Review periods are not the only time we’ll exchange feedback. This will be a recurring topic in our 1:1s. I am going to ask you for feedback in 1:1s regularly. I am never going to stop doing this no matter how many times you say you have no feedback for me.
Disagreement is feedback and the sooner we learn how to efficiently disagree with each other, the sooner we’ll trust and respect each other more. Ideas don’t get better with agreement.
Meeting Protocol
I go to a lot of meetings. I deliberately run with my calendar publicly visible. If you have a question about a meeting on my calendar, ask me. If a meeting is private or confidential, it’s title and attendees will be hidden from your view. The vast majority of my meetings are neither private nor confidential.
My definition of a meeting includes an agenda and/or intended purpose, the appropriate amount of productive attendees, and a responsible party running the meeting to a schedule. If I am attending a meeting, I’d prefer starting on time. If I am running a meeting, I will start that meeting on time.
If you send me a presentation deck a reasonable amount of time before a meeting, I will read it before the meeting and will have my questions at the ready. If I haven’t read the deck, I will tell you.
If a meeting completes its intended purpose before it’s scheduled to end, let’s give the time back to everyone. If it’s clear the intended goal won’t be achieved in the allotted time, let’s stop the meeting before time is up and determine how to finish the meeting later.
Nuance and Errata
I am an introvert and that means that prolonged exposure to humans is exhausting for me. Weird, huh? Meetings with three of us are perfect, three to eight are ok, and more than eight you will find that I am strangely quiet. Do not confuse my quiet with lack of engagement.
When the 1:1 feels over, and there is remaining time I always have a couple of meaty topics to discuss. This is brainstorming, and the issues are usually front-of-mind hard topics that I am processing. It might feel like we’re shooting the shit, but we’re doing real work.
When I ask you to do something that feels poorly defined you should ask me for both clarification and a call on importance. I might still be brainstorming. These questions can save everyone a lot of time.

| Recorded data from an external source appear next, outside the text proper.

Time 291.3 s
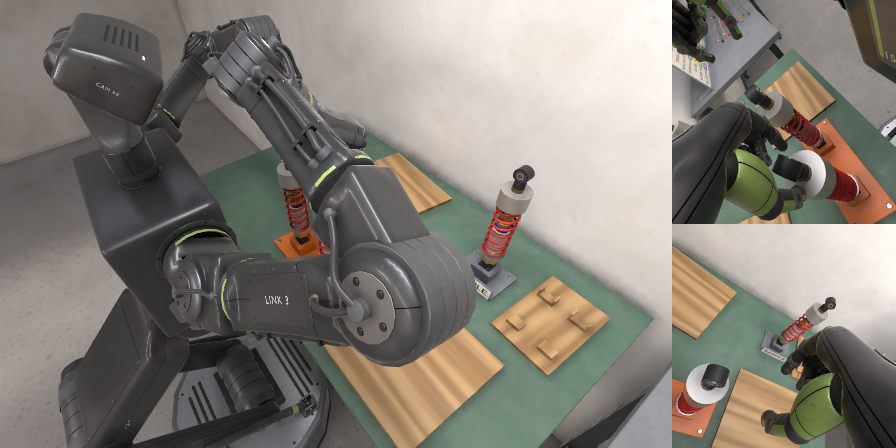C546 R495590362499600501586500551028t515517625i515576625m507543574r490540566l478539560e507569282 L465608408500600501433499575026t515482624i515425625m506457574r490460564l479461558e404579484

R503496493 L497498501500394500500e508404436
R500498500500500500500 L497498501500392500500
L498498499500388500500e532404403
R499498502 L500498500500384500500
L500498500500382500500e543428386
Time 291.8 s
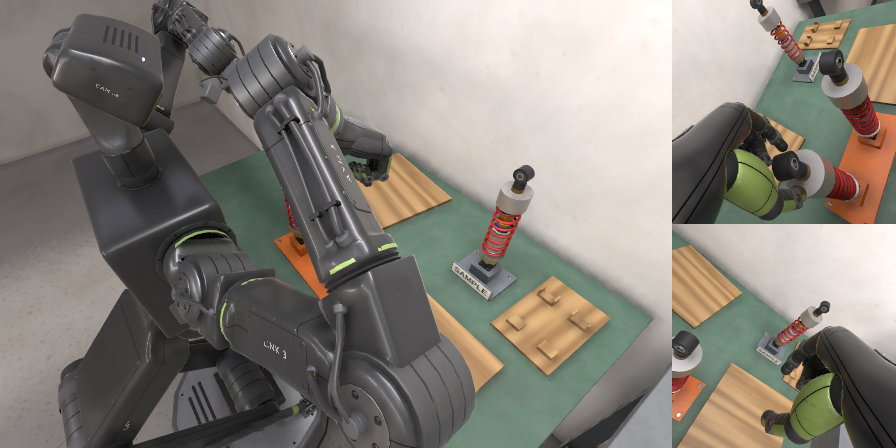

Ask assertive versus tell assertive. When you need to ask me to do something, ask me. I respond incredibly well to ask assertiveness (“Rands, can you help with X?”). I respond poorly to being told what to do (“Rands, do X.”) I have been this way since I was a kid and I probably need therapy.
I can be hyperbolic but it’s almost always because I am excited about the topic. I also swear sometimes. Sorry.

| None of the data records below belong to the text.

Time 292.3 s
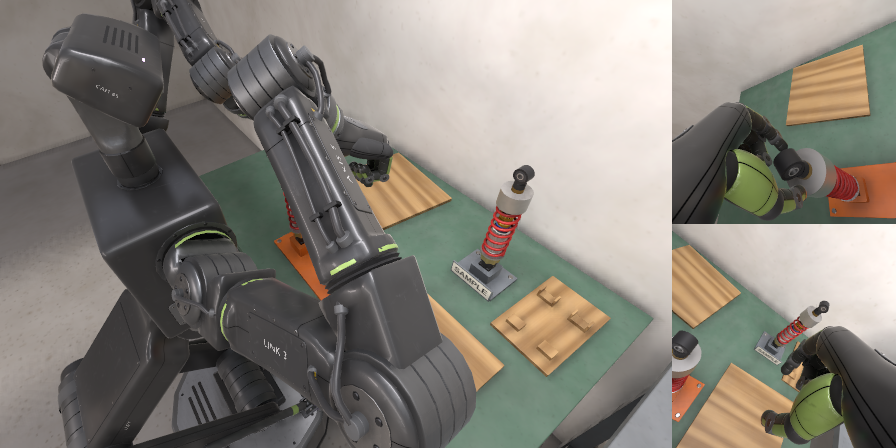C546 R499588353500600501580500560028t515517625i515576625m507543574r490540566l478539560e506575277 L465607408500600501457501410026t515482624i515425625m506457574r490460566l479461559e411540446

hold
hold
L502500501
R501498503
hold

If I am on my phone during a meeting for more than 30 seconds, say something. My attention wanders.
Humans stating opinions as facts are a trigger for me.
Humans who gossip are a trigger for me.
I am not writing about you. I’ve been writing a blog for a long time and continue to write. While the topics might spring from recent events, the humans involved in the writing are always made up. I am not writing about you. I write all the time.

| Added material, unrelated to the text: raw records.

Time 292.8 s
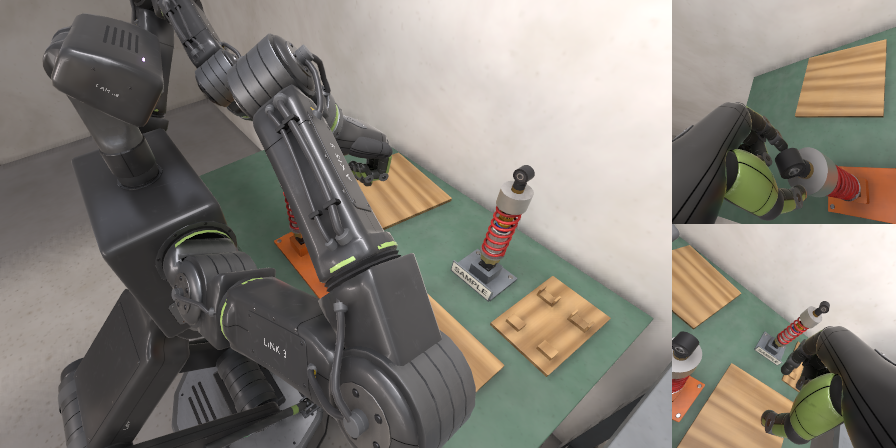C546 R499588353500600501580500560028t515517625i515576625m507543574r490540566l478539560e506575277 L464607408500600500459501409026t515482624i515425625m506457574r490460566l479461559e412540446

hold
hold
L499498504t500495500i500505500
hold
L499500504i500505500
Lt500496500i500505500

This document is a living breathing thing and likely incomplete. I will update it frequently and would appreciate your feedback.
- Speculation: there is an idea in this document that you’d like your manager to do. Thesis: Just because I have a practice or a belief doesn’t mean it’s the right practice or belief for your manager. Suggestion: Ask your manager if they think my practice or belief is a good idea and see what happens.